Jaz on the other hand, though she loves motorbikes and diggers and Thomas the Tank Engine - is fascinated by dancing. Always wanting to show me her 'ballet' dances (she doesn't do ballet, but hey! what a girl cannot learn from Angelina Ballerina......) Jaz loves to dance and will sing a song to dance to if the music is lacking. Jaz loves to play 'families' and her favourite treat is to have her nails painted (ok, some of that has been nurtured lol). But my point is how very different two children can already be - even before their first birthday has been celebrated, when raised by the same parents, with the same values and essentially the same environment.

I feel very blessed to have two completely different but equally engaging, entertaining, loving, funny children to celebrate each and every day.

Now to come to terms with my 'baby' turning ONE!!!! Oh the melodrama!!!

Thursday, April 7, 2011

Tim Tam Trouble

There were Tim Tams in the fridge.

That is until I ducked outside to do the dreaded pooperscoop.

Jaz came out

"Kayde said he wanted a chocolate biscuit so I gived him one. They are way beterer than Teddy Bear biscuits"



Apparently Kayde agreed.

Wednesday, April 6, 2011

Out the front door...

My children have some quirky new habits forming. One is quite gorgeous, the other, though mildly amusing at times, needs to be nipped in the bud.
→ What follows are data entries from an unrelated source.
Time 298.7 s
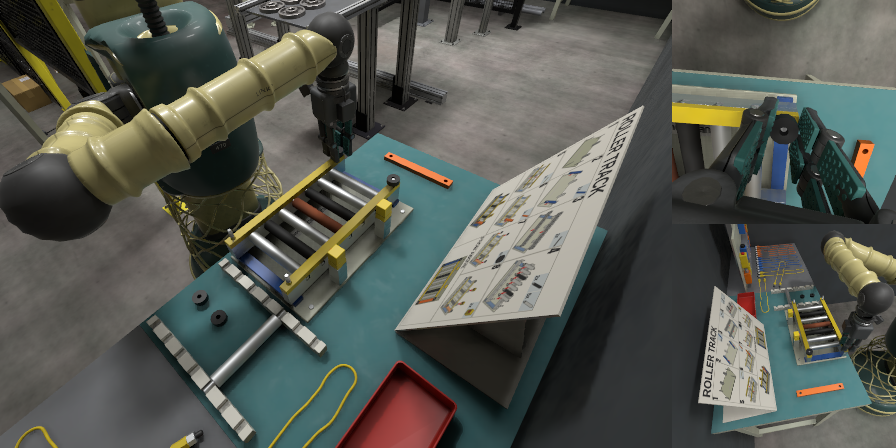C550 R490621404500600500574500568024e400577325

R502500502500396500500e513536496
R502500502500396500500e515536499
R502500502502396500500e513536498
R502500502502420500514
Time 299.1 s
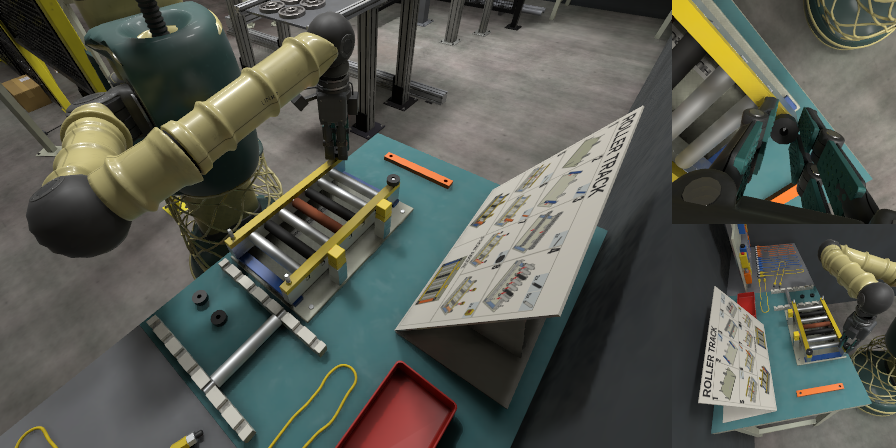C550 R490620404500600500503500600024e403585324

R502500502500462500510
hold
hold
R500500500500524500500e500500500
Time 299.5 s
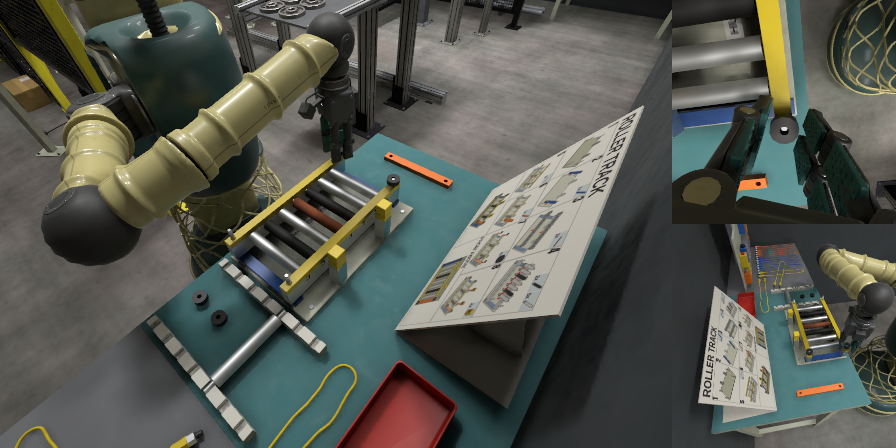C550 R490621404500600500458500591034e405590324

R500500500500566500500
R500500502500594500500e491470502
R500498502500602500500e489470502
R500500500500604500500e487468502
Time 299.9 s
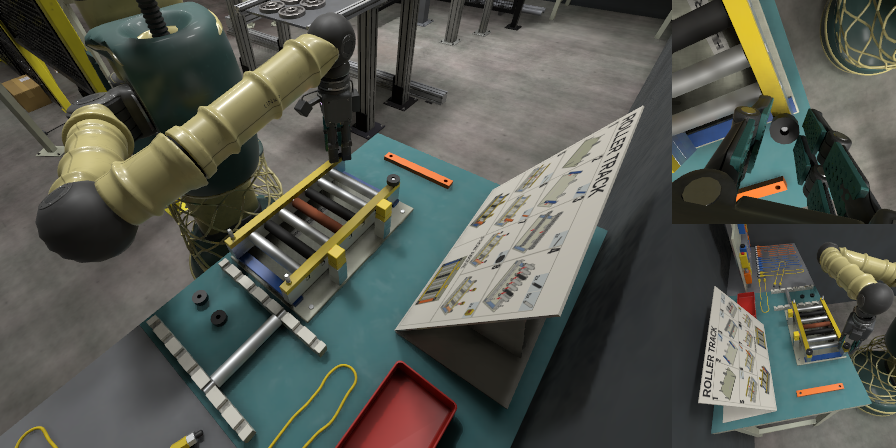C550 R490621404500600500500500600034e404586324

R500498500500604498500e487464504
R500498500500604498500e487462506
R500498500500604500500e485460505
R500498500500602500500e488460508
Kayde, now 11 months has a fascination with putting things on his head. It started with hats and headphones which was quite acceptable and in some cases down right adorable, don't you think?
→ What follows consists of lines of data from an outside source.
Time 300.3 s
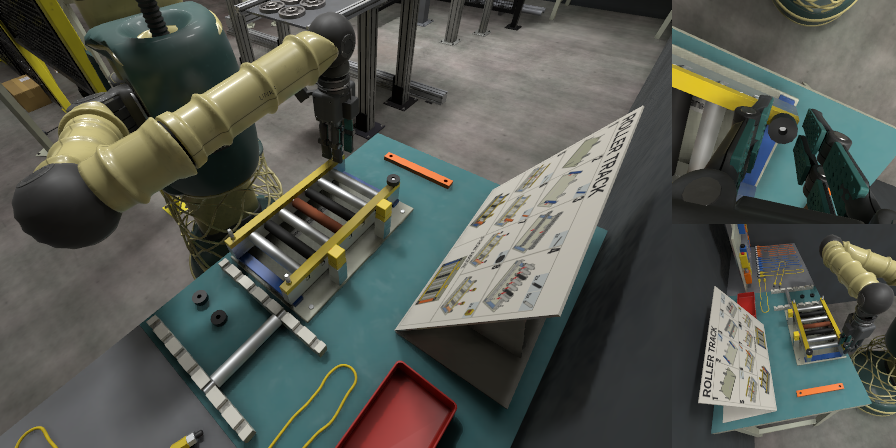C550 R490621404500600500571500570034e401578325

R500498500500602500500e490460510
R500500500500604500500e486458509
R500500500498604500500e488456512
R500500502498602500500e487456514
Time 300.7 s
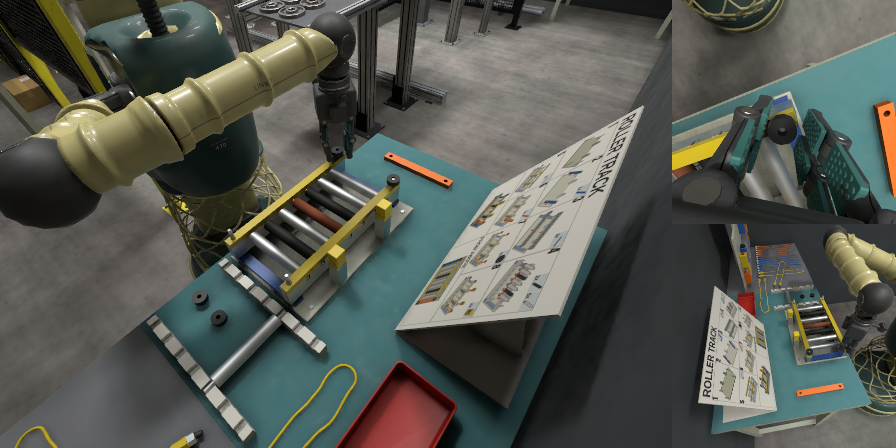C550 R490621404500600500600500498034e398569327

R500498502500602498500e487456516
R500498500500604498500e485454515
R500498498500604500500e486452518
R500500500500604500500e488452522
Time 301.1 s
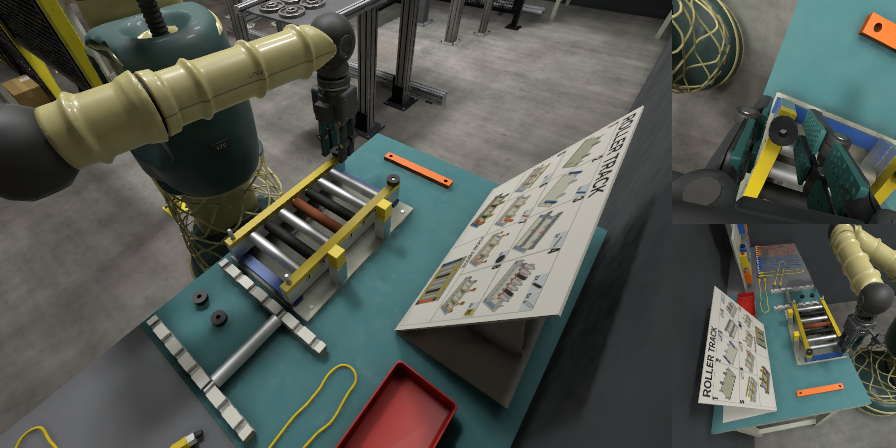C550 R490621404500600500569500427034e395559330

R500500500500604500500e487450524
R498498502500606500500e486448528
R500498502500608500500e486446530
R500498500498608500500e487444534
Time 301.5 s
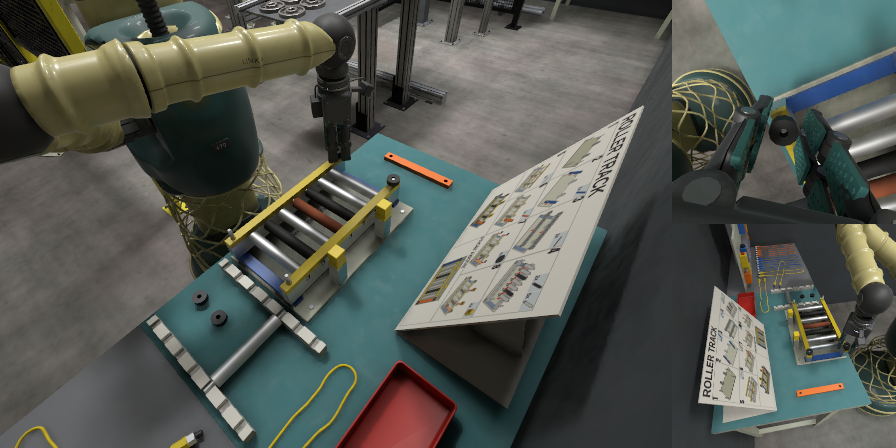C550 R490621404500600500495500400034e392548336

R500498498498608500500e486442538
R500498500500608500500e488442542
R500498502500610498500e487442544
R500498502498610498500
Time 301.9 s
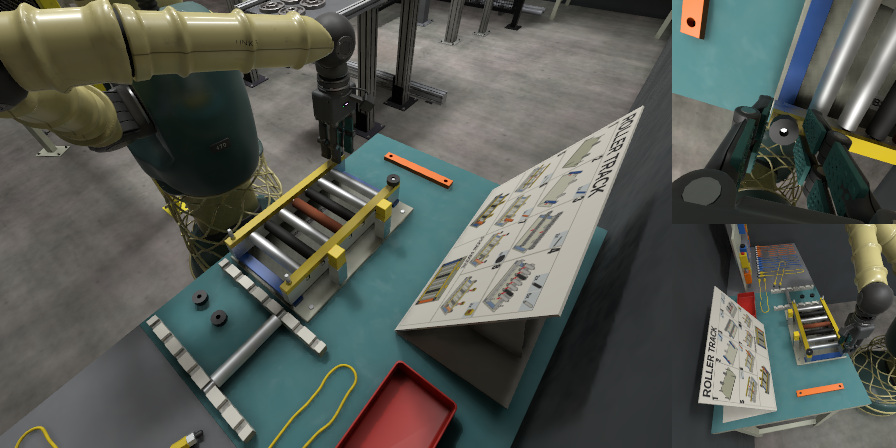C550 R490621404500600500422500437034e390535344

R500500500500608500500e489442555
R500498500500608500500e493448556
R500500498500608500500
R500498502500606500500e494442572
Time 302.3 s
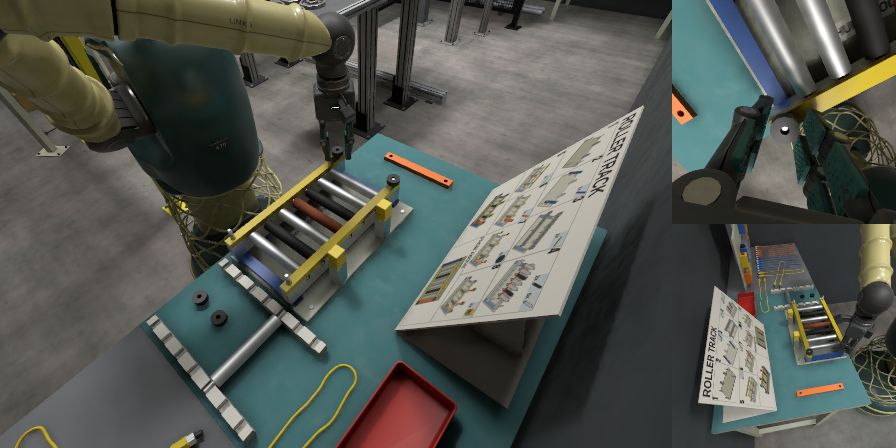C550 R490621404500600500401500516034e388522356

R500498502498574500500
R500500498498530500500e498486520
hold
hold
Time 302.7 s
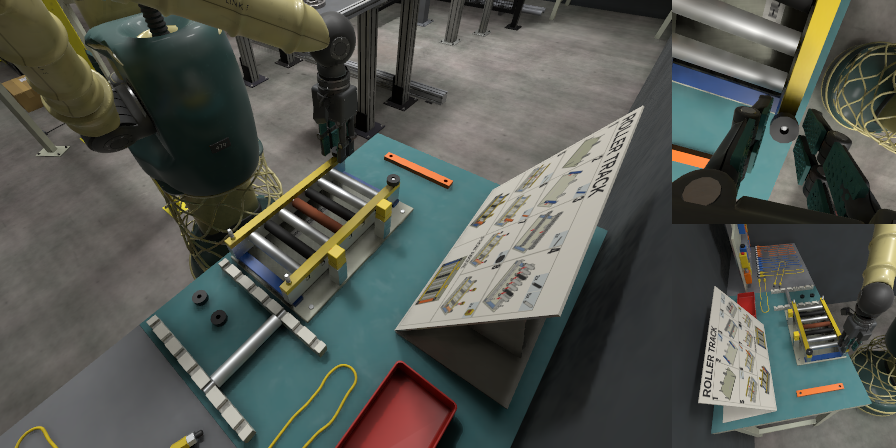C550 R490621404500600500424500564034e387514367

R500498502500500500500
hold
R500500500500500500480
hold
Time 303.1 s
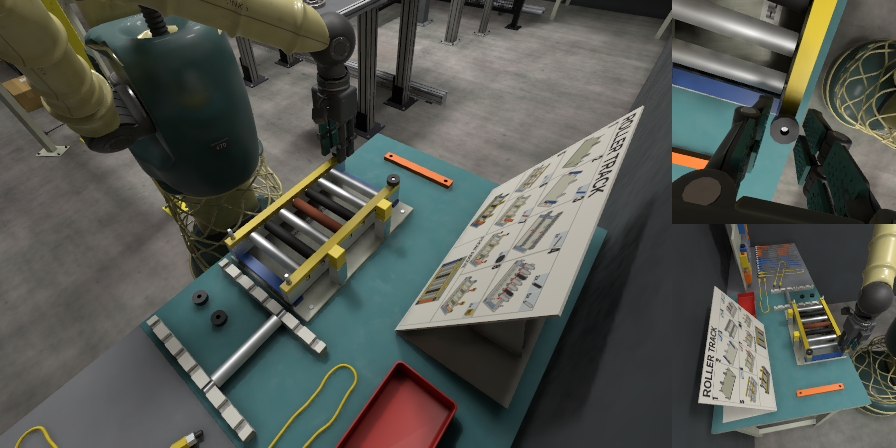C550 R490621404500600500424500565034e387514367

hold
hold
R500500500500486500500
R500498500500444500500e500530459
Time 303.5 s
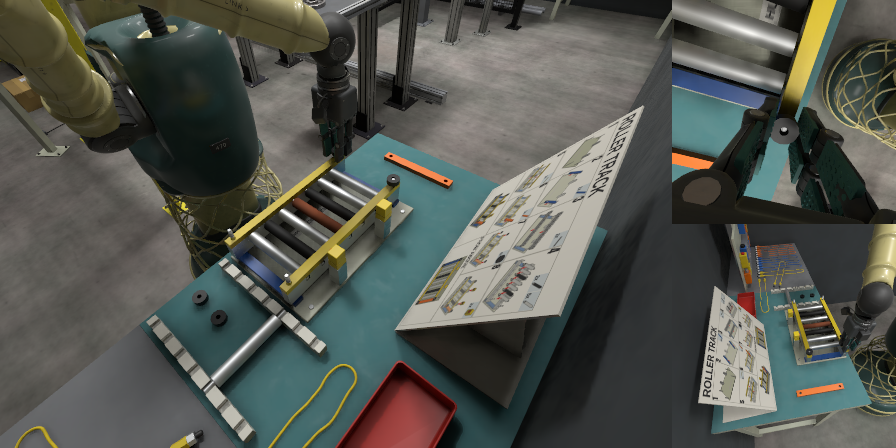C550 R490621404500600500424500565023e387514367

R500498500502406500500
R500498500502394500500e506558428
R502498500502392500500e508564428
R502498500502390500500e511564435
He has now progressed to popping pretty much anything he can balance on his head - mostly clothes, cloths, facewashers, cushions and dolls but he saves the best for meal times when his bowl, plate and cup always find their way onto his head! Cute cute cute boy!

Now onto the somewhat amusing but also a little troubling habit our gorgeous girl Jaz has developed.

Let me set the scene just a little...

My Mum and Dad have two dogs, since all the kids have moved out it appears the dogs have replaced us somewhat. they sit on the couch, sleep on the bed and basically do as they please. I am not denying they are cute, cuddly and fun but they do have a tendency to lick the little people like they are a lollypop coated in sherbert!

Last week the kids and I were visiting my parents. I was reading a magazine on the couch, Kayde was napping and Dad was reading the paper. Jaz was running around the house, in the door, out the door and so on and so forth, I saw her kneel down, pushing the larger of the two dogs away and telling it off (have I mentioned I have an insanely bossy little girl on my hands? That's for another post) Anyway, off she ran, through the house, both dogs hot on her heels enjoying the play.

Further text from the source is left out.